A Home Office spokeswoman said:

“We recognise that people with chronic pain and debilitating illnesses are looking to alleviate their symptoms. However, it is important that medicines are thoroughly tested to ensure they meet rigorous standards before being placed on the market, so doctors and patients are assured of their efficacy and safety.”

The truth is rather different. In every jurisdiction throughout the world where medicinal cannabis has been legally regulated, it is through a special system outside pharmaceutical medicines regulation. You cannot regulate a 500 molecule plant-based medicine in the same way as a single molecule synthesised in a lab.

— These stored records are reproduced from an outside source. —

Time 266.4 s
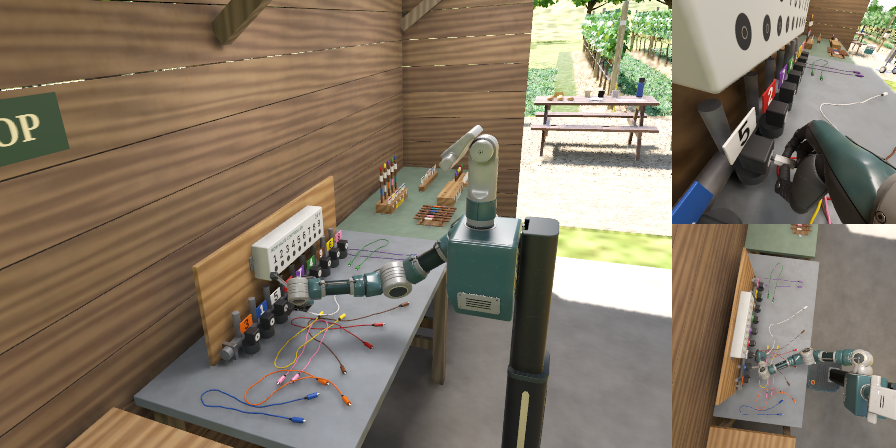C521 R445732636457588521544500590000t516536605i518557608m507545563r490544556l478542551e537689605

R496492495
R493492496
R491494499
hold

Regulation by the MHRA is the final excuse, the last obstacle to a revolution in healthcare in the UK. We need an ‘Office of Medicinal Cannabis’ as there is in the Netherlands, or ‘Access to Cannabis for Medical Purposes Regulations’ as administered by Health Canada. Colorado has its ‘Medical Marijuana Registry Program’ and other US states have similar arrangements. Israel’s Ministry of Health has its ‘Medical Cannabis Unit’. In Australia, its equivalent of the MHRA, the Therapeutic Goods Administration, has established its own set of medical cannabis regulations.

Every other government that has recognised the enormous benefit that medicinal cannabis offers has come to the same conclusion: cannabis is a special case. It is far more complex but much, much safer than pharmaceutical products.

So next time you hear this, the last, lame excuse from a government ideologically opposed to this long overdue reform, treat it and them with the contempt they deserve. They prefer that people should continue in pain, suffering and disability than that they should do what science and medicine says is right.